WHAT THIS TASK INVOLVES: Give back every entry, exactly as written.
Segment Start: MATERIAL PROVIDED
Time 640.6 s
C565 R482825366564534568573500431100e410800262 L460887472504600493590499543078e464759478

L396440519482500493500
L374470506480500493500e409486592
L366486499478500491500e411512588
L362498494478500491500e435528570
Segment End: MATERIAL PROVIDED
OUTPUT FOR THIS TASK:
Time 640.6 s
C565 R482825366564534568573500431100e410800262 L460887472504600493590499543078e464759478

L396440519482500493500
L374470506480500493500e409486592
L366486499478500491500e411512588
L362498494478500491500e435528570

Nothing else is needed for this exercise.